The currently applicable constitutional rule is that methods of interrogation that "shock the conscience" are unlawful. But, as Posner points out, this test is sensitive to context: "What shocks the conscience depends on circumstances. In life-and-death circumstances the use of even highly coercive methods of interrogation is unlikely to shock the conscience of most people, even thoughtful and humane ones."
Yet not all highly coercive methods of interrogation rise to the level of torture, which, according to the Convention against Torture, is defined as the infliction of severe physical or mental suffering. Nevertheless, Posner is convinced that "torture is warranted to avert a greater evil." But warranted is not the same as constitutional or lawful.

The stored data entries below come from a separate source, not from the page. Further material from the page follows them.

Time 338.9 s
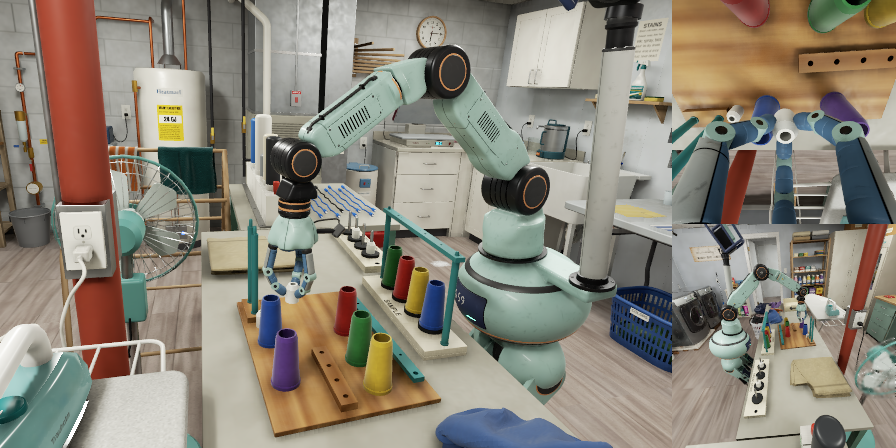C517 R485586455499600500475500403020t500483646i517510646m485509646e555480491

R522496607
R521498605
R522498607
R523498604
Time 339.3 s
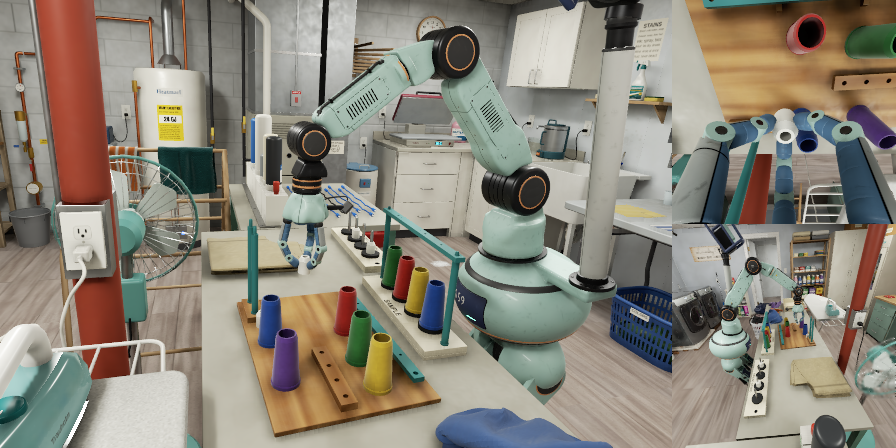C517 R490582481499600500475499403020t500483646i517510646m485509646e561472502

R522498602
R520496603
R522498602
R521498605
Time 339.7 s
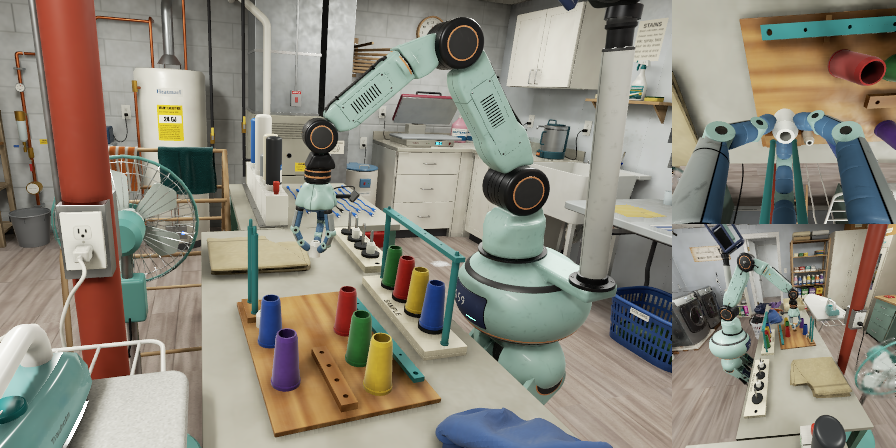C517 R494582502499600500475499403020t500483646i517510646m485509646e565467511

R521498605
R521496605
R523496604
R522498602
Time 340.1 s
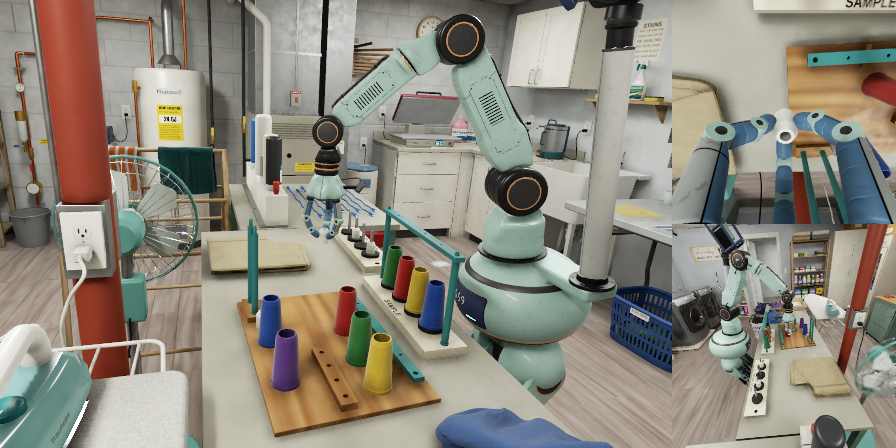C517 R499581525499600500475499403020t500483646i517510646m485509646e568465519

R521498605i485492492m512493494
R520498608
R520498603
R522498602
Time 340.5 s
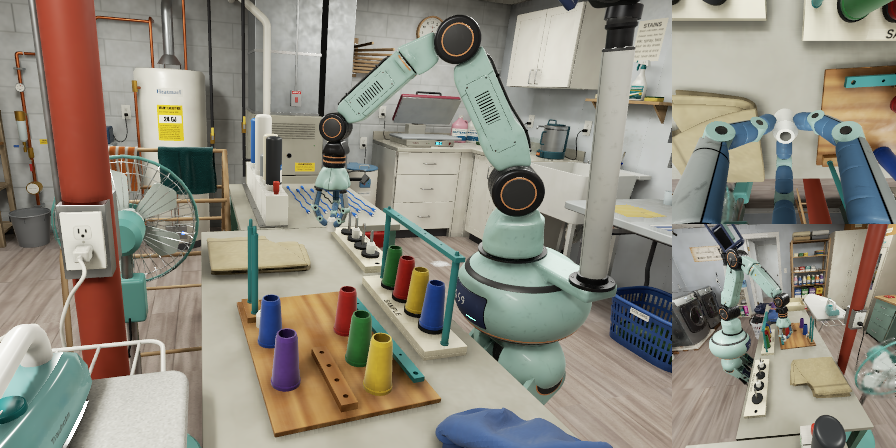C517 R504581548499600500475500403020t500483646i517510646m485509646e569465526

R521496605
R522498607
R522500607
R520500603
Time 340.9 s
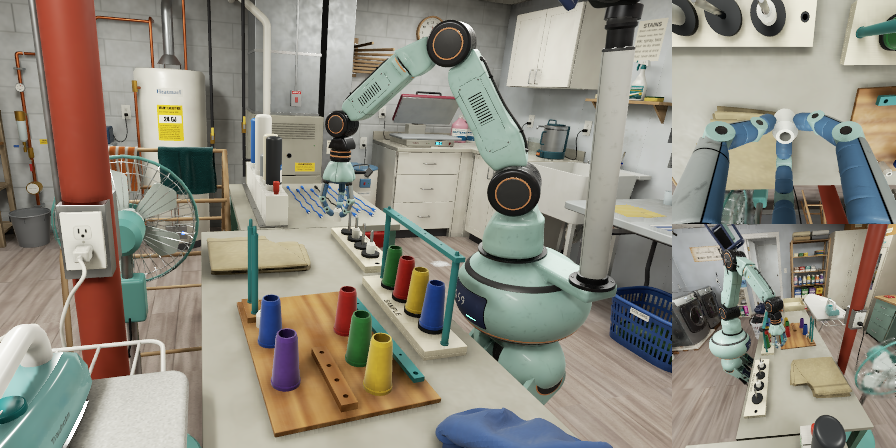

Even though he believes that many consciences would not be shocked by the decision to shove knives under a person's fingernails to obtain knowledge about the location of a nuclear weapon set to explode in a few hours in Washington, Posner concludes that it would be unwise to hold that the Constitution permits torture. In cases of emergency, where torture is warranted but not constitutional, Posner the pragmatist prefers "to trust public officers to perceive and act on a moral duty that is higher than their legal duty." This approach regards torture as a form of morally and politically justified civil disobedience. In the event, it requires public officials to explain the necessity of their conduct in a court of law, and counts on judges to take account of the necessity under which public officials acted in ordering torture.
The alternative is codifying the circumstances in which torture is lawful. Posner believes that the costs of codification are too high. The costs include the constraint security officials will feel in confronting novel circumstances not dreamt of by the lawmakers, and the open invitation to lawmakers created by codification to constantly expand the boundaries of the legally permissible.
As with his analysis of detention and interrogation, Posner's explorations of surveillance, speech, privacy, and sundry other legal issues raised by the war on jihadist terror reflect the view that "law must adjust to necessity born of emergency." It is Posner's large achievement in this small book to show that this adjustment--difficult and contentious though it may be--is necessary, just, and constitutional.
Peter Berkowitz teaches at the George Mason University School of Law and is the Tad and Dianne Taube senior fellow at the Hoover Institution at Stanford.